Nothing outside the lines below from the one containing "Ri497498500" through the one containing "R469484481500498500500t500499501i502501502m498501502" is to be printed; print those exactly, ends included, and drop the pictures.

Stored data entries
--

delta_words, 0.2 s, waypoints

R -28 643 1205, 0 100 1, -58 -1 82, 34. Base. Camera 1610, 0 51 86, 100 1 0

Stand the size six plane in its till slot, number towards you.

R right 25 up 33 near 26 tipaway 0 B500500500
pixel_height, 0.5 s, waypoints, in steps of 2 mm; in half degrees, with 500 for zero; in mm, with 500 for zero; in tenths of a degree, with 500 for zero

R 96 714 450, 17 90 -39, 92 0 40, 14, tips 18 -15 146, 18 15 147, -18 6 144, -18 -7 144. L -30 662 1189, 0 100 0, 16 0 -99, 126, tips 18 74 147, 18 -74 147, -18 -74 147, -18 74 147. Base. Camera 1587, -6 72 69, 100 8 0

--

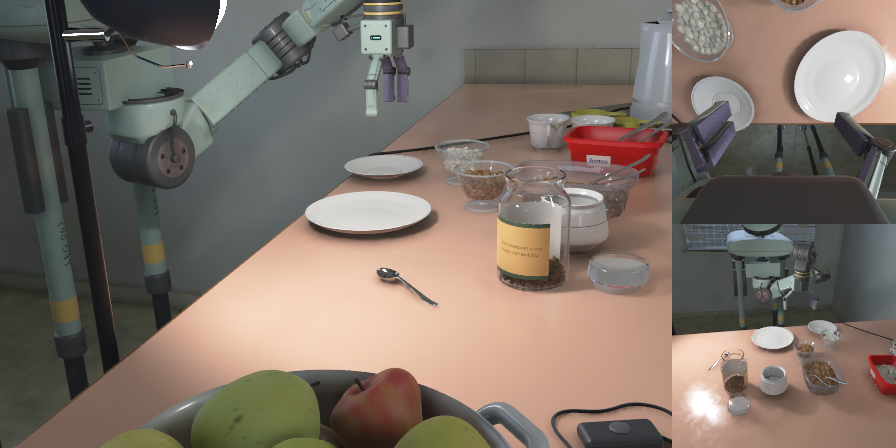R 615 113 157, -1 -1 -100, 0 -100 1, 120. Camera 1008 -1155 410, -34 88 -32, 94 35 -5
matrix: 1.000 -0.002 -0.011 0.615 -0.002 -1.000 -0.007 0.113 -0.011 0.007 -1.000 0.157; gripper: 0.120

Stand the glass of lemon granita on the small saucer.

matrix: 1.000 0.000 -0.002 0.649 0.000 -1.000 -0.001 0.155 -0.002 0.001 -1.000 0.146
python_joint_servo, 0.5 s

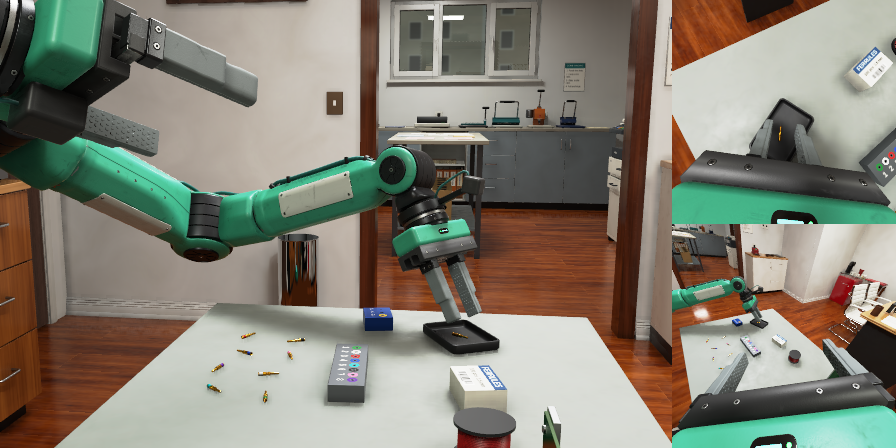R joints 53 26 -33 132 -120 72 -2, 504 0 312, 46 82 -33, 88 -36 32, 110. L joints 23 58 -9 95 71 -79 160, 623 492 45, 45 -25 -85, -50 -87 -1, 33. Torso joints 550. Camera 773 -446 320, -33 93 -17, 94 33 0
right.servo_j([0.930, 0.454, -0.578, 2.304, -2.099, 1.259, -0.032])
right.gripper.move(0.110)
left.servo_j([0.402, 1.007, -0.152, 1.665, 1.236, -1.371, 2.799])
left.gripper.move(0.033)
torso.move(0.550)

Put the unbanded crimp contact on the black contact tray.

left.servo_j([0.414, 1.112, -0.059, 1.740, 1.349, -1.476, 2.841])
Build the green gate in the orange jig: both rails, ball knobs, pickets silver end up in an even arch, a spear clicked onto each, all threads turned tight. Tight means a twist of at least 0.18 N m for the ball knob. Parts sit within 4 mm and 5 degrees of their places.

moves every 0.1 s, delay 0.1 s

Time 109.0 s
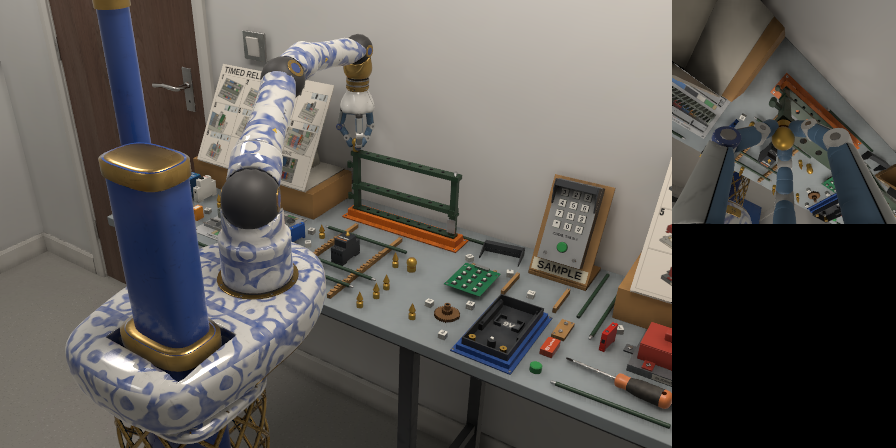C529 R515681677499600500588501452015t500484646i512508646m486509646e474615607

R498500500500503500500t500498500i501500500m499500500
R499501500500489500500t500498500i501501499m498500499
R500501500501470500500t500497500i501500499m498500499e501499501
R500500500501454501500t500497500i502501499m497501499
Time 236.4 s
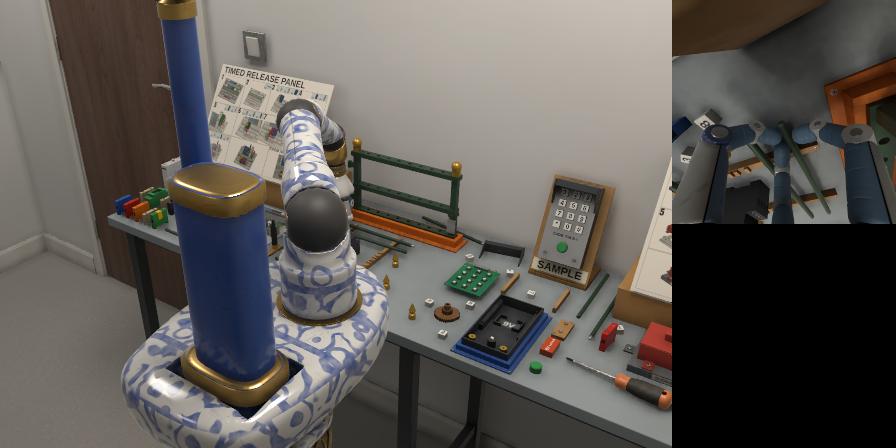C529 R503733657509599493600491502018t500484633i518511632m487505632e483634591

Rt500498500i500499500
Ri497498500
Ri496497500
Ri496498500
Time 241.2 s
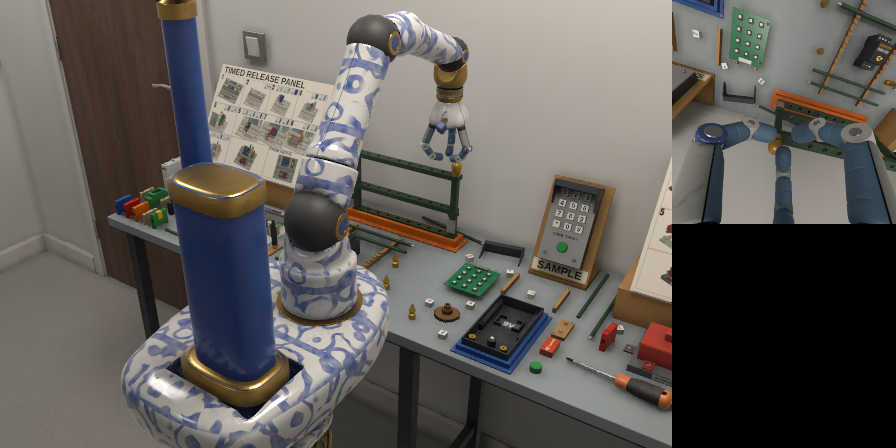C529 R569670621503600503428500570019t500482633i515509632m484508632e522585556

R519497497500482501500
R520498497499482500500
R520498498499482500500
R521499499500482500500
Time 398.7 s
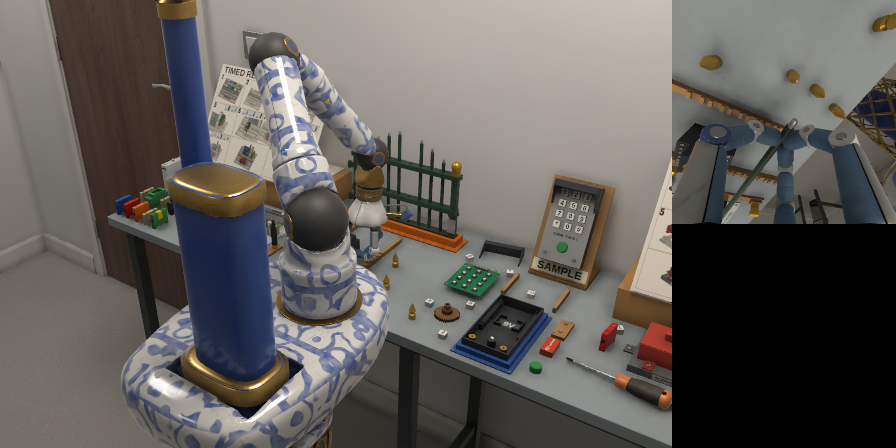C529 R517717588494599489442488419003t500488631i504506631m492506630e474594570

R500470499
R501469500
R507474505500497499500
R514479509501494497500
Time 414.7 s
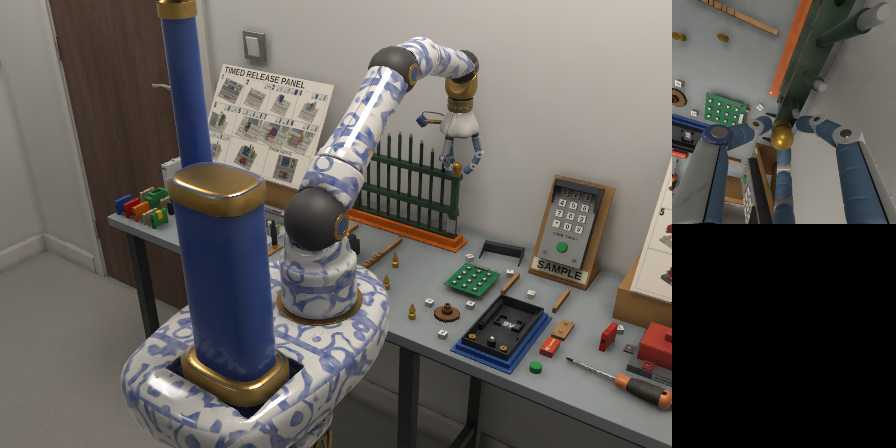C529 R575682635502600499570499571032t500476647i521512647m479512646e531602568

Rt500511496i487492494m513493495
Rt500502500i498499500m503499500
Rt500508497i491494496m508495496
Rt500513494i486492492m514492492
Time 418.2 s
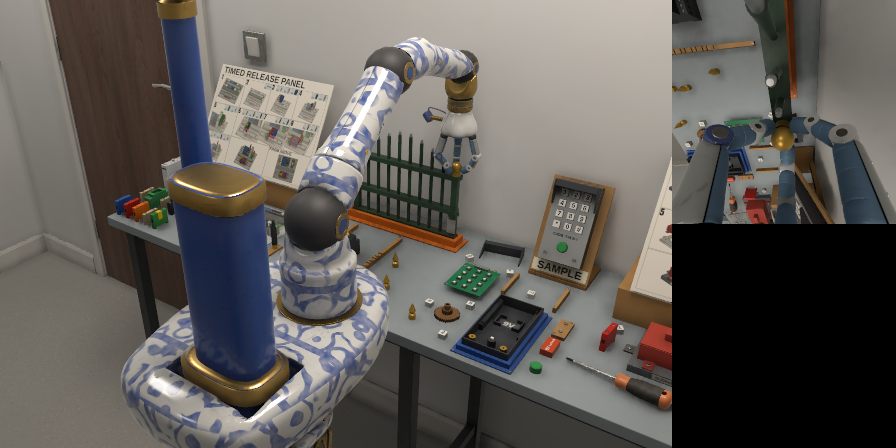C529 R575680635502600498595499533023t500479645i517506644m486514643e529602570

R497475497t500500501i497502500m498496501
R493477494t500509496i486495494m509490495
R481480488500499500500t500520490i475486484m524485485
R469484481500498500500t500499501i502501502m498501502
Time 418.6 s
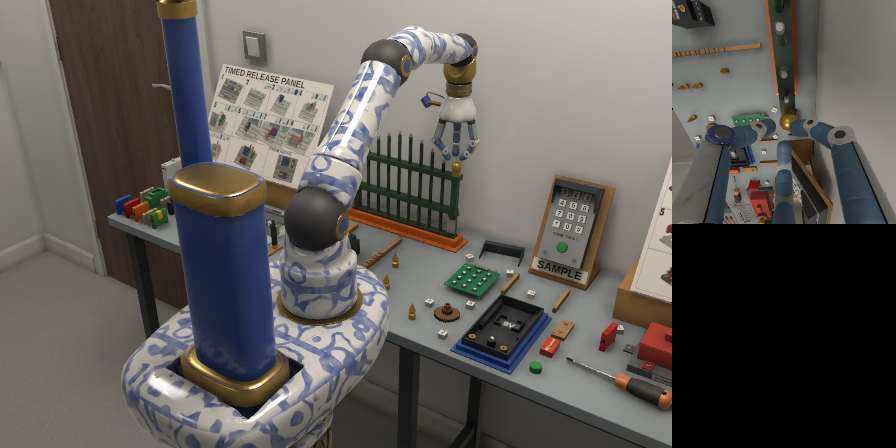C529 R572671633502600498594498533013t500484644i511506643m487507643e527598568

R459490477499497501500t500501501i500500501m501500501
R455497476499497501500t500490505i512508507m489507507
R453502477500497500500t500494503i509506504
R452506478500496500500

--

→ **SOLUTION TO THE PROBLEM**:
Ri497498500
Ri496497500
Ri496498500
Time 241.2 s
C529 R569670621503600503428500570019t500482633i515509632m484508632e522585556

R519497497500482501500
R520498497499482500500
R520498498499482500500
R521499499500482500500
Time 398.7 s
C529 R517717588494599489442488419003t500488631i504506631m492506630e474594570

R500470499
R501469500
R507474505500497499500
R514479509501494497500
Time 414.7 s
C529 R575682635502600499570499571032t500476647i521512647m479512646e531602568

Rt500511496i487492494m513493495
Rt500502500i498499500m503499500
Rt500508497i491494496m508495496
Rt500513494i486492492m514492492
Time 418.2 s
C529 R575680635502600498595499533023t500479645i517506644m486514643e529602570

R497475497t500500501i497502500m498496501
R493477494t500509496i486495494m509490495
R481480488500499500500t500520490i475486484m524485485
R469484481500498500500t500499501i502501502m498501502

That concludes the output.